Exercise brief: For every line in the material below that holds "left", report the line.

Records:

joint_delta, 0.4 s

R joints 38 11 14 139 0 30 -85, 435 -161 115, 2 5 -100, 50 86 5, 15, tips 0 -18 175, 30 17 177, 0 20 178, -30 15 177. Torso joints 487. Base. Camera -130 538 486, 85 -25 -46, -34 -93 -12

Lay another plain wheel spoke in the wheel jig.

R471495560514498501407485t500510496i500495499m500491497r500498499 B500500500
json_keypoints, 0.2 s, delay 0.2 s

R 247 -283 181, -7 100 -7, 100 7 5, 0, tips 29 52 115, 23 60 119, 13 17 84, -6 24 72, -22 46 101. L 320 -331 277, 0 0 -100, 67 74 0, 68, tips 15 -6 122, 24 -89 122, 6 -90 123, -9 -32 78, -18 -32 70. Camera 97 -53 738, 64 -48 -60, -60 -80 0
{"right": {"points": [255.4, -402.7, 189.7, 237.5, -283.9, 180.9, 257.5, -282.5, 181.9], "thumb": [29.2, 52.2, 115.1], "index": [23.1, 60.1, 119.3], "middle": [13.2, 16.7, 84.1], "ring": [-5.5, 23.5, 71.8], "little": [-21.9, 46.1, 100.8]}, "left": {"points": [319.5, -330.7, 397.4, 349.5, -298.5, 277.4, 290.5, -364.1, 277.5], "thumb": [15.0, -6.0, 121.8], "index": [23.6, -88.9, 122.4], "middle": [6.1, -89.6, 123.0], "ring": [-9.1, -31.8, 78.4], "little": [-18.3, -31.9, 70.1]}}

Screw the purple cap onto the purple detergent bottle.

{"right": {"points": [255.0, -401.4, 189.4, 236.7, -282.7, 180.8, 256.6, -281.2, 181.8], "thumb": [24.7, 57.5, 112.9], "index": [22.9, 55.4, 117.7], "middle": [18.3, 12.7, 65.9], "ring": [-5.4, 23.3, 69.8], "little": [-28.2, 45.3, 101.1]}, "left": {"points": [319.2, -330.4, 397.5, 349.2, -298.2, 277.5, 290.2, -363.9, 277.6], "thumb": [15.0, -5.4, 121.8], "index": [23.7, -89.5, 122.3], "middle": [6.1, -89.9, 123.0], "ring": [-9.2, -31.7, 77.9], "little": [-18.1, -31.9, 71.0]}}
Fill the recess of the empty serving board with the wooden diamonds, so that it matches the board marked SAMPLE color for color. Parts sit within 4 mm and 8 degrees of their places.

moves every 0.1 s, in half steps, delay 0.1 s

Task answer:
{"right": {"points": [255.4, -402.7, 189.7, 237.5, -283.9, 180.9, 257.5, -282.5, 181.9], "thumb": [29.2, 52.2, 115.1], "index": [23.1, 60.1, 119.3], "middle": [13.2, 16.7, 84.1], "ring": [-5.5, 23.5, 71.8], "little": [-21.9, 46.1, 100.8]}, "left": {"points": [319.5, -330.7, 397.4, 349.5, -298.5, 277.4, 290.5, -364.1, 277.5], "thumb": [15.0, -6.0, 121.8], "index": [23.6, -88.9, 122.4], "middle": [6.1, -89.6, 123.0], "ring": [-9.1, -31.8, 78.4], "little": [-18.3, -31.9, 70.1]}}
{"right": {"points": [255.0, -401.4, 189.4, 236.7, -282.7, 180.8, 256.6, -281.2, 181.8], "thumb": [24.7, 57.5, 112.9], "index": [22.9, 55.4, 117.7], "middle": [18.3, 12.7, 65.9], "ring": [-5.4, 23.3, 69.8], "little": [-28.2, 45.3, 101.1]}, "left": {"points": [319.2, -330.4, 397.5, 349.2, -298.2, 277.5, 290.2, -363.9, 277.6], "thumb": [15.0, -5.4, 121.8], "index": [23.7, -89.5, 122.3], "middle": [6.1, -89.9, 123.0], "ring": [-9.2, -31.7, 77.9], "little": [-18.1, -31.9, 71.0]}}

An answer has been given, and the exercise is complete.